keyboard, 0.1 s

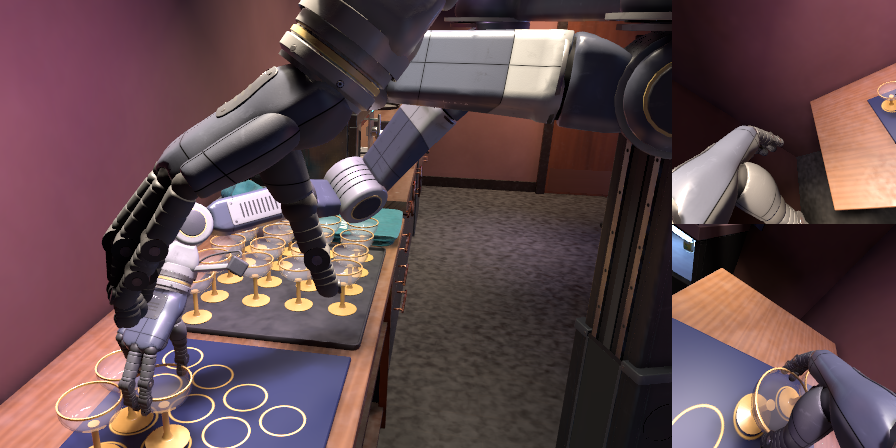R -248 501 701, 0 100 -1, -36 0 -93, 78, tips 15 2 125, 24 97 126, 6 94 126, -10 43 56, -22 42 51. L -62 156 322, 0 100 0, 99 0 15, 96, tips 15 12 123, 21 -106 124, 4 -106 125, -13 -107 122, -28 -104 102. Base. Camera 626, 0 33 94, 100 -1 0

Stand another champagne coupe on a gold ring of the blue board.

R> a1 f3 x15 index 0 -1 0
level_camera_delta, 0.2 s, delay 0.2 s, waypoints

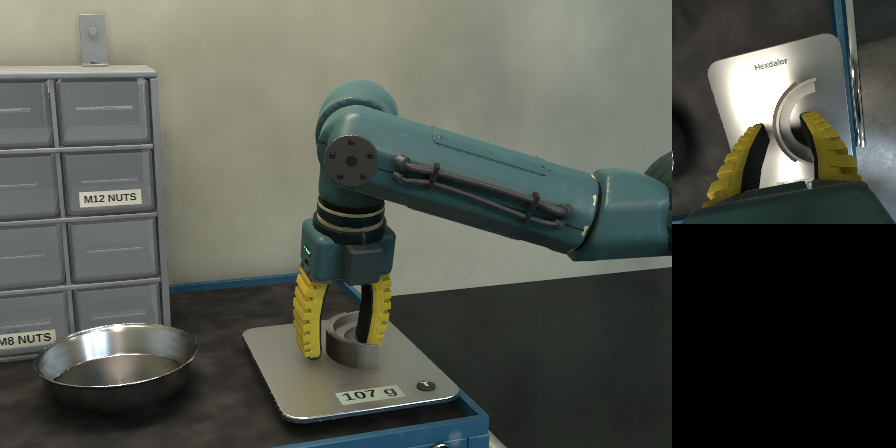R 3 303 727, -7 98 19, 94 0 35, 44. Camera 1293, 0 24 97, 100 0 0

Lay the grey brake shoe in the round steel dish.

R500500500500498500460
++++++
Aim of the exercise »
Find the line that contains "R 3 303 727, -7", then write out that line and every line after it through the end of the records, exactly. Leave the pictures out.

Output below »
R 3 303 727, -7 98 19, 94 0 35, 44. Camera 1293, 0 24 97, 100 0 0

Lay the grey brake shoe in the round steel dish.

R500500500500498500460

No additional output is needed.